Por informaciones de prensa se sabía que en Barajas vivían muchos inmigrantes ilegales, que allí pasaban sus días y noches, comiendo, y durmiendo donde y cuando podían, utilizando los servicios públicos y defendiéndose, también como podían, de las normas que los perseguían.

También había leído que la presencia de ellos había generado ciertas controversias, que los trabajadores, sobre todo los nocturnos, denunciaban ciertas inseguridades, robos, agresiones.

De todo eso quería hablar con quien no quiso, a diferencia del segundo señalado, joven, muy joven, que a diferencia del anterior estaba bien vestido, limpio y con aspecto saludable.

Su manejo del idioma era básico, al principio no entendió las cuestiones, pero sí el contexto, que le permitían decir sí o no. Si bien el intercambio comenzó con dudas, al identificarme y manifestar lo que pretendía, no dudó, con grandísima ingenuidad, escribir su nombre y apellido, al que dejaremos en Saif.

Sonreía, el contexto me aclaró su nacionalidad y lugar de procedencia, el tiempo que llevaba en España y la distancia que lo separaba de sus orígenes.

Había llegado en patera a la isla de Fuerteventura, de allí lo trasladaron a Las Palmas, luego Murcia, donde arribó con algunos compañeros de aventura y finalmente Madrid. De los 19 años, casi los últimos dos, los había vivido como inmigrante, dormía en la calle o en casa de algún amigo y en un carrito del aeropuerto cargaba sus enseres: una mochila y el rollo para embalar. 

Cuando la profundidad de la conversación lo exigió, me dijo que tenía que llamar a alguien, que sabía hablar español.
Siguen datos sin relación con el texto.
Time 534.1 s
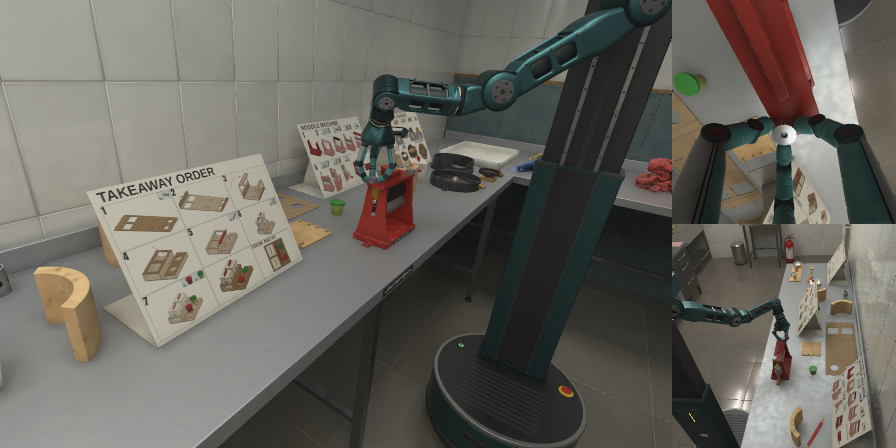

Tras presentarme al nuevo interlocutor, le expliqué lo que pretendía y él trasladó al chico lo que yo quería saber. No hicieron falta muchos intercambios para comprender que estaba frente a dos personas fuera de lo común.

La información que recibí es la que quiero contar, relacionada con lo que sintió al salir, por qué lo hizo, si la administración de su país de origen no les informaba de lo que les podría pasar, de lo que les estaba ocurriendo, de lo que les había ocurrido, de las pérdidas de vida, de las penurias.

Todo junto, como si estuviese redactado, lo expuso el traductor con claridad. "Tiene que saber que los emigrantes no escuchan advertencias. Ellos conocen en sus pueblos a los que vuelven, y los ven con un coche, ayudando a la familia a construir una casa. Los pocos afortunados que regresan cuentan las bondades de un país, de un continente, que premia los esfuerzos con trabajo y riqueza. Por eso hacen oídos sordos de los otros, que fracasaron, que no regresaron ni regresarán porque no pueden, obligados a trabajar fuera de un sistema que les reconoce derechos, sin protecciones, sin horizontes para el futuro.”

Quien me estaba diciendo eso, compartiendo los sentires de Saif, llegó a España con visado. De profesión ingeniero, estaba pendiente de entrevistas de trabajo, de promesas. Mientras tanto, acudía a la terminal a forrar maletas, buscar comida y encontrarse con otros connacionales que la buscan.

Conocía al chaval, a quien ayuda, muchas noches duerme y se ducha en su casa, porque considera una obligación ayudar. Sabe que con entre los que llegan lo hacen muchos "malos", que los hacen quedar mal y de los que también ellos necesitan protegerse.Los identifican pronto, no son de los que aprenden pronto el idioma, que demuestran, que son corteses y respetuosos, que no escapan de las fuerzas de seguridad.

Antes de despedirnos, le pregunté a Saif cuántos servicios calculaba que había perdido durante el tiempo que le robé.No entendía, y cuando lo hizo, se negó a responder. Se negó a mi pretensión de “abonarle” el trabajo realizado, juntando las manos como si fuese a orar y tocándose el corazón, repitió muchas veces: no, no, no.

No los puedo olvidar, podrán ser inmigrantes ilegales, son también inmigrantes vulnerables, ¡el futuro!, pero no se los ofrecemos.